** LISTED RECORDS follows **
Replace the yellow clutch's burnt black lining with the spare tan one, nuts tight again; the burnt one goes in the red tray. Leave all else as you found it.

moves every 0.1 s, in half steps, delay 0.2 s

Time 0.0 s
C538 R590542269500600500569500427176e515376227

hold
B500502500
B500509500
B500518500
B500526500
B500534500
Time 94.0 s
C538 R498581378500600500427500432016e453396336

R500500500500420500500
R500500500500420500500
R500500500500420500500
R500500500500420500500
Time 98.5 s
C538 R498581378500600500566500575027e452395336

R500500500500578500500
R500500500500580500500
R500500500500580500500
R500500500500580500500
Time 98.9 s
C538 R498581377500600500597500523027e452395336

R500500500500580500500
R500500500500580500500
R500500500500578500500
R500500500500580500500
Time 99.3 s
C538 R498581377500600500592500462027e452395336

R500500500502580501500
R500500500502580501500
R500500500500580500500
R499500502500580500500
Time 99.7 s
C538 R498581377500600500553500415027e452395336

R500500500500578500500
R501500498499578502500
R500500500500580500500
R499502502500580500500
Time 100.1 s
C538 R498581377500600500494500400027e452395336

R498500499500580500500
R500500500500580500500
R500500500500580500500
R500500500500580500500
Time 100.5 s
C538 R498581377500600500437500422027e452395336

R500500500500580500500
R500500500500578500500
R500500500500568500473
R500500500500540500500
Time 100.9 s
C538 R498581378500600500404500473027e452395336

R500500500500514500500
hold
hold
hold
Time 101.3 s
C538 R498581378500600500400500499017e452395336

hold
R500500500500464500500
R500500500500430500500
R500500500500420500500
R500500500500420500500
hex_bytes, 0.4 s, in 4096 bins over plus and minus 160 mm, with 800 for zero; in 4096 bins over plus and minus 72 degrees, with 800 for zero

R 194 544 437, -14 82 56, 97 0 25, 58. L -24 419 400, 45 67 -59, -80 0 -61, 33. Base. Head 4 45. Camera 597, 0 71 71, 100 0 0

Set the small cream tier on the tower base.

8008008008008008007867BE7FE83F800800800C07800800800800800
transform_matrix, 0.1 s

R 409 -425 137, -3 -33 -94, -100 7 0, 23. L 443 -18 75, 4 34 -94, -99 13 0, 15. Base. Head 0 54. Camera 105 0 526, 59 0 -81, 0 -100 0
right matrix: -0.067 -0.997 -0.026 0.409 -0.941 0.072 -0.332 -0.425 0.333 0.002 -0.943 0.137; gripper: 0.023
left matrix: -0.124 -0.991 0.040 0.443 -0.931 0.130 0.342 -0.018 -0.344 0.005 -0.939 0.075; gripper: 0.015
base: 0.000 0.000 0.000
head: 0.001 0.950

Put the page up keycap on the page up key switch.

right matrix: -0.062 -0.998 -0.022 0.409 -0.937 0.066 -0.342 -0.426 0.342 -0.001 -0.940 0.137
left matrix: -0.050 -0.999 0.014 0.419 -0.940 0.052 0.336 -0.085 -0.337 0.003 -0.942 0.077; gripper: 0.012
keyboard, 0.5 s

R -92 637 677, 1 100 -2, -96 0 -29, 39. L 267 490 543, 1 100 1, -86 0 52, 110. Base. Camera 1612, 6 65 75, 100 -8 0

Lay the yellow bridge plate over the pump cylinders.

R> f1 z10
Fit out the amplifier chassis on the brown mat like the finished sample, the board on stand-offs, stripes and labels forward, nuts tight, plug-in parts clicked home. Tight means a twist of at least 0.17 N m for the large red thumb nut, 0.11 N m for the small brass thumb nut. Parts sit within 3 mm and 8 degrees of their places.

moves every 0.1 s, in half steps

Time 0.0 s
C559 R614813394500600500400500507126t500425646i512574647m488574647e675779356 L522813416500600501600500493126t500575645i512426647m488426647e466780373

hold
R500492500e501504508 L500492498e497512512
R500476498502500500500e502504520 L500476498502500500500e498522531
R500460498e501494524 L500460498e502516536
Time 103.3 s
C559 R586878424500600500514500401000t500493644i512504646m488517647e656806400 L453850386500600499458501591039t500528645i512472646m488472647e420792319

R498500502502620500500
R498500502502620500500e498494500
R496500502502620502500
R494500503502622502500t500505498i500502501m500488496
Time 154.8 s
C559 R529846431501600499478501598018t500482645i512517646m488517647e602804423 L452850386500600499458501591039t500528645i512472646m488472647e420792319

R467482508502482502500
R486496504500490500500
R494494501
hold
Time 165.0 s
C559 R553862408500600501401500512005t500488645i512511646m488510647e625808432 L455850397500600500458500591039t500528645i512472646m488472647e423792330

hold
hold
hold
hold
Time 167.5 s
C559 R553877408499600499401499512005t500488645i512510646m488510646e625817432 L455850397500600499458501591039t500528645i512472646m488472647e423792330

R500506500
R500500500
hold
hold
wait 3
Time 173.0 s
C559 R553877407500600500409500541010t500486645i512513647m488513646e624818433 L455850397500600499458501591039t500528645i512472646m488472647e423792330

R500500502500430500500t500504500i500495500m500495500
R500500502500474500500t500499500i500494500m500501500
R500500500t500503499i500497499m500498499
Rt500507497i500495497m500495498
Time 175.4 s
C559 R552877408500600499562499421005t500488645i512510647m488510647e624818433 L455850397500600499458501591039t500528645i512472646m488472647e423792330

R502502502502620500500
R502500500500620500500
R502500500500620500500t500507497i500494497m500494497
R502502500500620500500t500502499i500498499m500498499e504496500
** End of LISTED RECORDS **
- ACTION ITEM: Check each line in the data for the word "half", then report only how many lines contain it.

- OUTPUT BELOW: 2